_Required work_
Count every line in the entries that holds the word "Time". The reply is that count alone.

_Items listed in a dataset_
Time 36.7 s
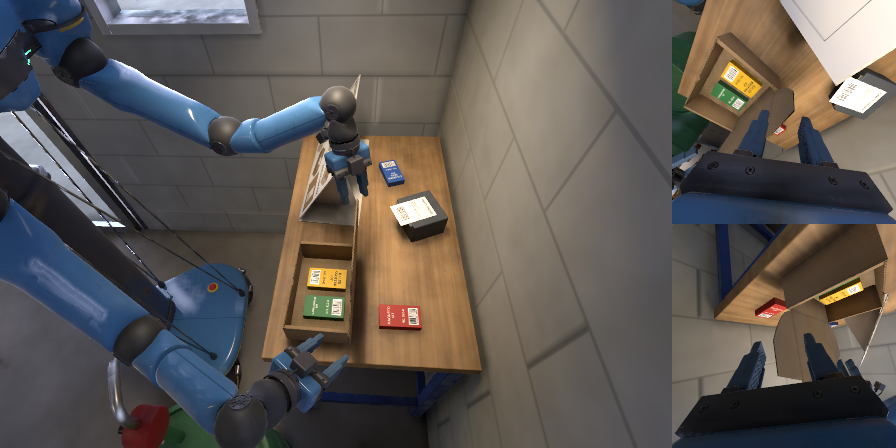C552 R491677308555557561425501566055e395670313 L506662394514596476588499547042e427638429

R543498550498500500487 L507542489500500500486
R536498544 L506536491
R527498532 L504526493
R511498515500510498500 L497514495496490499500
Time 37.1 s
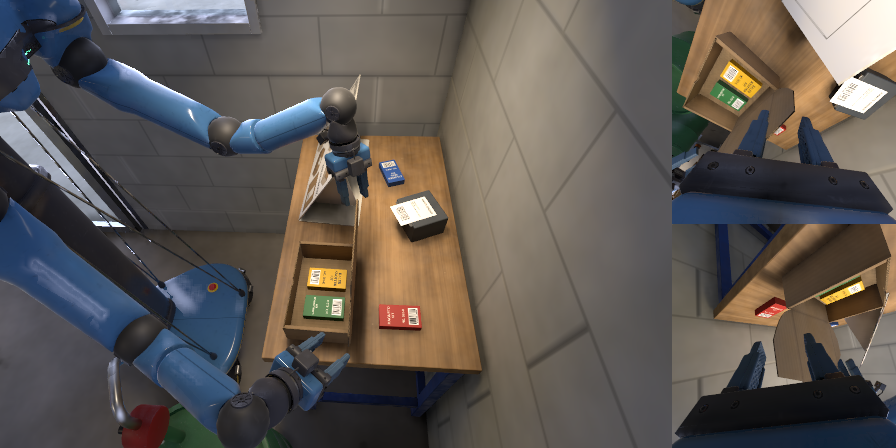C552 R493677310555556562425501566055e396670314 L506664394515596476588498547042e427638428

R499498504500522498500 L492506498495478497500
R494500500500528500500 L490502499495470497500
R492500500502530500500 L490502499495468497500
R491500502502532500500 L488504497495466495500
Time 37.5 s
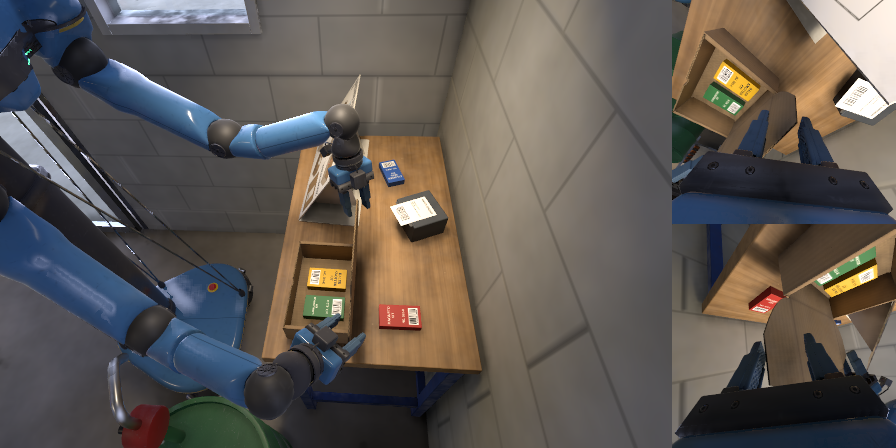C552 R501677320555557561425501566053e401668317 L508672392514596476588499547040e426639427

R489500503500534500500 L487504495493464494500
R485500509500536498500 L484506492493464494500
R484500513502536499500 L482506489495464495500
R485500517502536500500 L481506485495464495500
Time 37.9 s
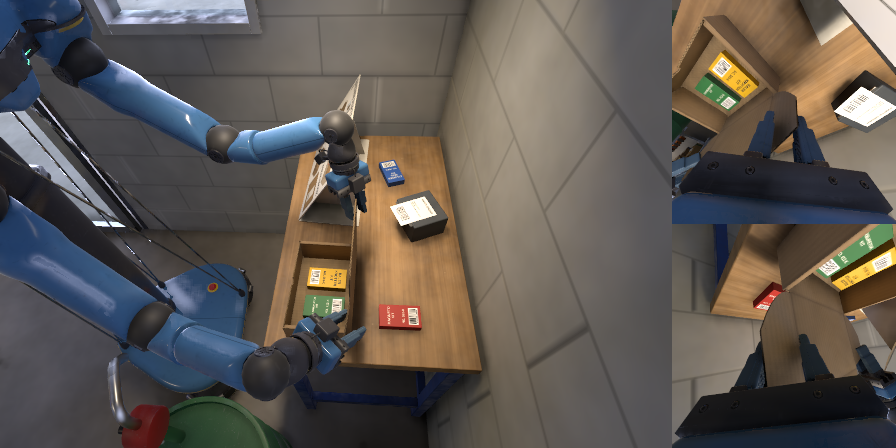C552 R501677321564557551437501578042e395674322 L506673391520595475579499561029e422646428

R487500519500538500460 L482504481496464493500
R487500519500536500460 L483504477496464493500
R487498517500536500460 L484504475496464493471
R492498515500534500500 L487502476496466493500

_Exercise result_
4